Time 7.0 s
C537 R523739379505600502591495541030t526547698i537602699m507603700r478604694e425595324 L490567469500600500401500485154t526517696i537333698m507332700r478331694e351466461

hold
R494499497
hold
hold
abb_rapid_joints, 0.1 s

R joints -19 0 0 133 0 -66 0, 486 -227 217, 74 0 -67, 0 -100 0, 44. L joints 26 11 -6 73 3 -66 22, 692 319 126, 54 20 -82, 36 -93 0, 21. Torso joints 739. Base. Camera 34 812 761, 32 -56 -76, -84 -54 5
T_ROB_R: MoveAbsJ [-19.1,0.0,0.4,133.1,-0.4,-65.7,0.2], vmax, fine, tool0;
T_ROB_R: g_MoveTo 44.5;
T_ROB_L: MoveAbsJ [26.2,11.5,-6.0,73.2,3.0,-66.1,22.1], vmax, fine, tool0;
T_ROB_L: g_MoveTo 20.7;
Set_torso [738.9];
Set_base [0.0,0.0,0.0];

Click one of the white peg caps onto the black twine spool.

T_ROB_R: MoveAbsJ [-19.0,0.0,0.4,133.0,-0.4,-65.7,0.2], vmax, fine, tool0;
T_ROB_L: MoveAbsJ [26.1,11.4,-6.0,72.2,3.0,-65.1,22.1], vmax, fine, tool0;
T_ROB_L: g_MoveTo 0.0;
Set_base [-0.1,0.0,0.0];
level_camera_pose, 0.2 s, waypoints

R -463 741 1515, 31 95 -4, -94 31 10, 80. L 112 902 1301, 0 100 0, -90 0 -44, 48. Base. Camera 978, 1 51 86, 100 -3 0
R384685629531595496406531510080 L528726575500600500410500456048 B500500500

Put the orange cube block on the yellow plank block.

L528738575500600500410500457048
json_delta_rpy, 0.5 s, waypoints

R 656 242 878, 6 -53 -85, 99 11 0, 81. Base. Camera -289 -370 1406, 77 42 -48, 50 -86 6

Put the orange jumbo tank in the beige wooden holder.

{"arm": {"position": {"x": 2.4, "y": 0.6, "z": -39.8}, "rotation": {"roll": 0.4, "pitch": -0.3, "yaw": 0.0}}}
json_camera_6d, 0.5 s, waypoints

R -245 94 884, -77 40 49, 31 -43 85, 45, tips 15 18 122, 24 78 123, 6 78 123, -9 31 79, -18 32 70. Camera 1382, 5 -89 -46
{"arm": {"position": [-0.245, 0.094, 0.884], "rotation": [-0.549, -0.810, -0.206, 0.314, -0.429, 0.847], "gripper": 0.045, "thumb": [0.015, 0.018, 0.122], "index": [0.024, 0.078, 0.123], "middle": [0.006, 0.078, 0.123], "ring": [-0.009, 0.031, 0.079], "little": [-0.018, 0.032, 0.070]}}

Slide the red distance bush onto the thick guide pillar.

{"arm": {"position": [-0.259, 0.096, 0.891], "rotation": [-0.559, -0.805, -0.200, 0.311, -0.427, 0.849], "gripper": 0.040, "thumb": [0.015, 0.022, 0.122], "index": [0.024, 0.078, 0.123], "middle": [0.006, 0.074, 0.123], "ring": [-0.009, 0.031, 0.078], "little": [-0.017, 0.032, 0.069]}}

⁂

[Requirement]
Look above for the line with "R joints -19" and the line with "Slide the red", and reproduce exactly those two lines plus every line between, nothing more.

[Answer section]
R joints -19 0 0 133 0 -66 0, 486 -227 217, 74 0 -67, 0 -100 0, 44. L joints 26 11 -6 73 3 -66 22, 692 319 126, 54 20 -82, 36 -93 0, 21. Torso joints 739. Base. Camera 34 812 761, 32 -56 -76, -84 -54 5
T_ROB_R: MoveAbsJ [-19.1,0.0,0.4,133.1,-0.4,-65.7,0.2], vmax, fine, tool0;
T_ROB_R: g_MoveTo 44.5;
T_ROB_L: MoveAbsJ [26.2,11.5,-6.0,73.2,3.0,-66.1,22.1], vmax, fine, tool0;
T_ROB_L: g_MoveTo 20.7;
Set_torso [738.9];
Set_base [0.0,0.0,0.0];

Click one of the white peg caps onto the black twine spool.

T_ROB_R: MoveAbsJ [-19.0,0.0,0.4,133.0,-0.4,-65.7,0.2], vmax, fine, tool0;
T_ROB_L: MoveAbsJ [26.1,11.4,-6.0,72.2,3.0,-65.1,22.1], vmax, fine, tool0;
T_ROB_L: g_MoveTo 0.0;
Set_base [-0.1,0.0,0.0];
level_camera_pose, 0.2 s, waypoints

R -463 741 1515, 31 95 -4, -94 31 10, 80. L 112 902 1301, 0 100 0, -90 0 -44, 48. Base. Camera 978, 1 51 86, 100 -3 0
R384685629531595496406531510080 L528726575500600500410500456048 B500500500

Put the orange cube block on the yellow plank block.

L528738575500600500410500457048
json_delta_rpy, 0.5 s, waypoints

R 656 242 878, 6 -53 -85, 99 11 0, 81. Base. Camera -289 -370 1406, 77 42 -48, 50 -86 6

Put the orange jumbo tank in the beige wooden holder.

{"arm": {"position": {"x": 2.4, "y": 0.6, "z": -39.8}, "rotation": {"roll": 0.4, "pitch": -0.3, "yaw": 0.0}}}
json_camera_6d, 0.5 s, waypoints

R -245 94 884, -77 40 49, 31 -43 85, 45, tips 15 18 122, 24 78 123, 6 78 123, -9 31 79, -18 32 70. Camera 1382, 5 -89 -46
{"arm": {"position": [-0.245, 0.094, 0.884], "rotation": [-0.549, -0.810, -0.206, 0.314, -0.429, 0.847], "gripper": 0.045, "thumb": [0.015, 0.018, 0.122], "index": [0.024, 0.078, 0.123], "middle": [0.006, 0.078, 0.123], "ring": [-0.009, 0.031, 0.079], "little": [-0.018, 0.032, 0.070]}}

Slide the red distance bush onto the thick guide pillar.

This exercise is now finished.